All you need to make a movie endurable. Plus, the premise is good: what if the most popular magazine chronicler of domestic bliss was actually an unmarried city girl, instead of a married mom living in the country? What if indeed, you say; wouldn’t someone have noticed that? Especially her boss? But no. When he invites himself to her house for Christmas - and she cannot possibly say no, can she? Because he blustered over her objection, and that’s all movies need. So it’s settled then. She can’t admit the truth, because he’ll fire her. So she has to get a husband and a house and a baby in short order, then run around stomping out smoldering fibs while fresh lies bloom anew in the next room.

Helping her cook:

 

Recognize the face? It’s Cuddles. That was his nick, Cuddles Sakall. Like many, I first saw him in “Casablanca,” where he played the same sort of role. He was born Gero Jeno, but used a stage name Szoke Szakal - the Hungarian version of the Kono-as -Zulu credit. Hey, what’s the diff? Well, Szoke Szakal meant “blonde beard,” which he had. His movie name was S. Z. Sakall, with the initials standing for the first two letters in “Szoke.” According to his wikipedia bio, he almost didn’t take the “Casablanca” role, because he didn’t like it. Tired of playing prickly-yet-lovable-yet-befuddled waiters, maybe.

He had more screentime in "Casablanca" than Greenstreet, by the way.

Anyway.

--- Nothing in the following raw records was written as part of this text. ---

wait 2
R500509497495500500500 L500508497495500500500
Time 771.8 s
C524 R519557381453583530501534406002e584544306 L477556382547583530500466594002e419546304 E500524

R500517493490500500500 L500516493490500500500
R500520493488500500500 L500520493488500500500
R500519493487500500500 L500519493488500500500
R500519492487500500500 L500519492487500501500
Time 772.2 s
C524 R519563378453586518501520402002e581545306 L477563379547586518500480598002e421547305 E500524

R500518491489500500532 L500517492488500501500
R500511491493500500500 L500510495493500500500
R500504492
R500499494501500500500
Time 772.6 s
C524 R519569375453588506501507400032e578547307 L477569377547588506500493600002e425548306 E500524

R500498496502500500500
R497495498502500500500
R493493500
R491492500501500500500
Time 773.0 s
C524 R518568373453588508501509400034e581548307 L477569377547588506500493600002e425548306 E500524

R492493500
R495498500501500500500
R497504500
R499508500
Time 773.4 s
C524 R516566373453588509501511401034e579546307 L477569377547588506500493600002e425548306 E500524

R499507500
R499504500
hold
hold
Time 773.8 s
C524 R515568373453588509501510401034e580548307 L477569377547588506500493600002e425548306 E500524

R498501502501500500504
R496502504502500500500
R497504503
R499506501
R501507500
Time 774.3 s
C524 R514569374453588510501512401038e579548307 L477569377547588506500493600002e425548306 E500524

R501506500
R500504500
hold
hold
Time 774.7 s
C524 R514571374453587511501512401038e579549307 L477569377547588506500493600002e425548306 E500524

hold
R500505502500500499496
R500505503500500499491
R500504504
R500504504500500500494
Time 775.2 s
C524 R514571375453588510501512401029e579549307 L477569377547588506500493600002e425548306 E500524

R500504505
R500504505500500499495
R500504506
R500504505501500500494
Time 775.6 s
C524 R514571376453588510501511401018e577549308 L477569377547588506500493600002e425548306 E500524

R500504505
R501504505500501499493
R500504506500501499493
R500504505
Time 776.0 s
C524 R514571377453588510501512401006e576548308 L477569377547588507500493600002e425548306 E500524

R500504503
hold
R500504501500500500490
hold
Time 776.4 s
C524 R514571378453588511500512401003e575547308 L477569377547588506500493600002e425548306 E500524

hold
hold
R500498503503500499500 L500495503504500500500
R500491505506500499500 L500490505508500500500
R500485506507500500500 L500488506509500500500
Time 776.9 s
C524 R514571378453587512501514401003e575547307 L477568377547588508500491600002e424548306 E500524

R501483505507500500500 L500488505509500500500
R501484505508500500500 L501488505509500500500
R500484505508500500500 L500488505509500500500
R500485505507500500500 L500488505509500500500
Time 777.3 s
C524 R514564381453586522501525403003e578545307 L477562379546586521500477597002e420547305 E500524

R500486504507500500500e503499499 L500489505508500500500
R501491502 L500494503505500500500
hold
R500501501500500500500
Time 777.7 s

Stanwyck’s character is supposed to be terribly modern, a career woman without beau or bairn, inept in the kitchen, all thumbs with a baby. (The only one who knows how to take care of a baby is a recently demobbed sailor.) In 1942, I suppose she was terribly modern and quite Stanwyckian. They remade the movie in 1992 with - hoo boy - Dyan Cannon and Kris Kristofferson. Its failure as a piece of cinema may be due to its director. Yes, really. Him.

It’s being remade again, with Jennifer Garner in the lead role. At least it’ll have people in it. Sunday I was sitting in a parking lot enjoying a fresh, small hamburger with lots of pepper, and noted the marquee on the movie theater:

Sherlock Holmes (old characters, redone)

Arthur Christmas (not real)

Chipmunk movie (not real)

The Muppets (based on felt)

Some Loud Action Movie with Wisecracks

Nothing in the way of a simple story, economically told, with a deft plot and a satisfying conclusion. Nothing, in other words, in the way of a well-made B picture. They used to make them by the hundreds.

But it's tempting - oh so incredibly tempting - to mistake these old artifacts for signs of a Simpler & Better Time, which isn't the case. The entertainments have attributes which seem interesting now for their rarity, but the premise of the entire movie is founded on the media's manipulation of its audience to appeal to virtues they honor but do not subscribe to. That gets lost when you see images like this . . .

 

 

. . . and think O, Once It Was So. But it wasn't, even then. Who took a sleigh in the mid 40s? The snow's fake. It was shot in July. Lies, all of it, LIES! But wonderful ones, and harmless. Just because it's fake doesn't mean it didn't happen. Why, there's the proof. Right before your eyes.